END OF DAY REPORT EQUITIES, FUTURES & OPTIONS MAY 15th
FED Fed's Goolsbee (voter, dove), in a CNBC interview, says need to monitor more than normal data sets and need to be attuned to credit; a lot of the impact of rate hikes is still in the pipeline Does not feel like a 2008-type of crisis but it feels like stress in some parts of the financial sector. Effect of banking stress on GDP is not small, need to take it into account and sit and watch it. Should be extra mindful, want to get inflation back to target path without starting a recession. Trying to figure out where we are in the business cycle, which looks like no other. May rate hike was a close call due to the question mark about credit conditions.

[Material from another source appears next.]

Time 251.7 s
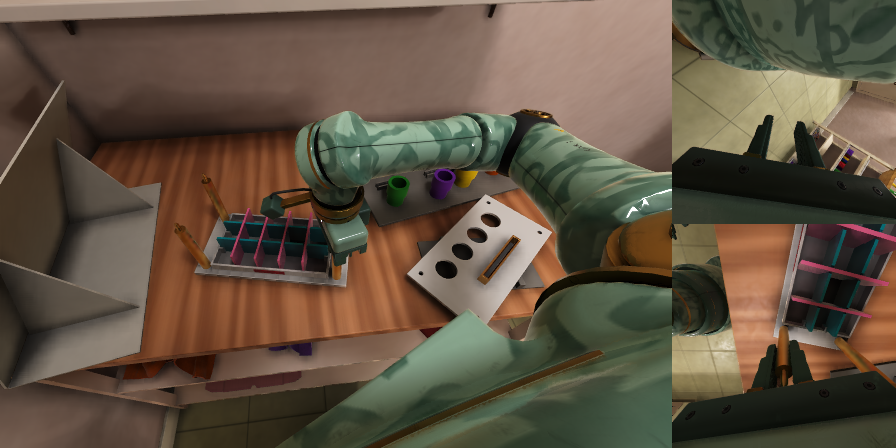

SEC Chair Gensler says SEC isn't currently weighing stock short-selling ban
US President Biden has scheduled a debt limit meeting with US House Speaker McCarthy for Tuesday, will be meeting with congressional leaders on Tuesday
Fed's Bostic (non-voter), in Bloomberg TV interview, says he doesn't rule out anything as far as rate hikes, got to keep a possible rate hike on the table for sure; if were voting now for June it would be a vote to hold Still a lot of data before June. Have been at restrictive policy for six-to-eight months, would now expect to start seeing the effects of tightening. Pricing power is not nearly as clear as it has been; that's very positive
US House Speaker McCarthy says he is not confident of getting a deal this week based upon what they are offering right now
FDIC Chair Gruenberg says banking industry is quite resilient during recent stress, according to prepared testimony Early reports show aggregate bank net income is roughly unchanged in Q1 2023, ex recent acquisitions.
Despite a generally well-received earnings season and signs that easing inflation may allow the Federal Reserve to halt its monetary-tightening cycle, worries about a technical government-debt default and recent banking-sector anxiety, credit issues, commercial property are enough to restrains the bulls. With stagflation risks still on the table, any incoming inflation data which shows pricing pressures remaining sticky will make the markets grow nervous that the Fed will keep rates higher for longer and that only a shock or a faceplanting economy will allow the Fed rhetoric and the actual currently implied yield curve, to converge.